MaartenGr / PolyFuzz

Fuzzy string matching, grouping, and evaluation.
https://maartengr.github.io/PolyFuzz/
MIT License
733 stars 67 forks source link

Extreme memory use in TFIDF matcher in 0.3 #20

Closed adamskogman closed 3 years ago

adamskogman commented 3 years ago
tfidf = TFIDF(n_gram_range=(3, 3), model_id='normalize', min_similarity=0.94)
model = PolyFuzz(tfidf)
model.match(source_names, target_names)

Using polyfuzz[fast]

source is ~2500 names, target is ~1.5 million names.

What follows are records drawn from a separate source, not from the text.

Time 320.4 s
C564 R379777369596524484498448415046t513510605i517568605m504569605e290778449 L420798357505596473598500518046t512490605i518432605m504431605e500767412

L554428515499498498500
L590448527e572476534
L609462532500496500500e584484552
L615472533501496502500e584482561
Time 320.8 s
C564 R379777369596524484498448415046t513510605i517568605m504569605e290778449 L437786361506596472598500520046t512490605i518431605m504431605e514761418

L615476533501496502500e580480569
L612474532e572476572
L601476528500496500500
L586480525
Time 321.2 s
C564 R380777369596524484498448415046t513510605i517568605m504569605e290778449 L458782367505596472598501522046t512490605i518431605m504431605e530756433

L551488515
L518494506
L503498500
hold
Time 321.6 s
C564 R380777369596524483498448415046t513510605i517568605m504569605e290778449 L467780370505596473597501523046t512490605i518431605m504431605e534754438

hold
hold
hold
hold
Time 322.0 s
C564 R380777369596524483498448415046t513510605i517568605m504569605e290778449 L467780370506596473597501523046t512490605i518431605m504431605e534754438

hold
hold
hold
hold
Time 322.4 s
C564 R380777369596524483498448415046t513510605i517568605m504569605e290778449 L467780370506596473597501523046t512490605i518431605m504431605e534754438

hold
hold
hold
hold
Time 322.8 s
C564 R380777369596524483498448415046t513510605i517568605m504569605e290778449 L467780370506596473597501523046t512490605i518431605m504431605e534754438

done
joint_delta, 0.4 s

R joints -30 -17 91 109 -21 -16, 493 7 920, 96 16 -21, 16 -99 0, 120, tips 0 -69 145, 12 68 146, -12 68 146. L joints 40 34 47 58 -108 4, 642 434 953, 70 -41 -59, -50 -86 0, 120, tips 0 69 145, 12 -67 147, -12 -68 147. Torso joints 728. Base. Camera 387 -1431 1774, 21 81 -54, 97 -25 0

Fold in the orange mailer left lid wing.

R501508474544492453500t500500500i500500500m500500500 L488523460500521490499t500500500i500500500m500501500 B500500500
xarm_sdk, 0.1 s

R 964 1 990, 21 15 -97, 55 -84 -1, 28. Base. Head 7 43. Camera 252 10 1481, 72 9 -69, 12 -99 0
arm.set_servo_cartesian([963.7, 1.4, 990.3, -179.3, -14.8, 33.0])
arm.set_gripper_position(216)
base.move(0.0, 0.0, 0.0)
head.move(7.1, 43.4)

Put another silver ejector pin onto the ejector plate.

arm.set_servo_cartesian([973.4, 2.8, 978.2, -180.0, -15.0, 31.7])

In 0.2.2, this runs well, and the memory size of Python goes from 1 GB to 1.5 GB during this operation.

In 0.3, the memory of the process goes up to 40GB (fourty!).

Yes, I have a big laptop. But this fails in Docker, which has a hard cap of 4 GB in our case.

MaartenGr commented 3 years ago

I think it is trying to go from the sparse TF-IDF matrix to a normal numpy array which makes the memory usage explode:

https://github.com/MaartenGr/PolyFuzz/blob/a60dfc62e9b31e188490ebabd1c9481d58f7732b/polyfuzz/models/_utils.py#L88-L89

For now, I would suggest either using 0.2.2 or use method="knn" or method="sklearn".

I will try to see if it is possible to fix this issue whilst still keeping it possible to select a top_n.

MaartenGr commented 3 years ago

@adamskogman Just updated PolyFuzzy to 0.3.2 which should fix your issue. Let me know if it does not work!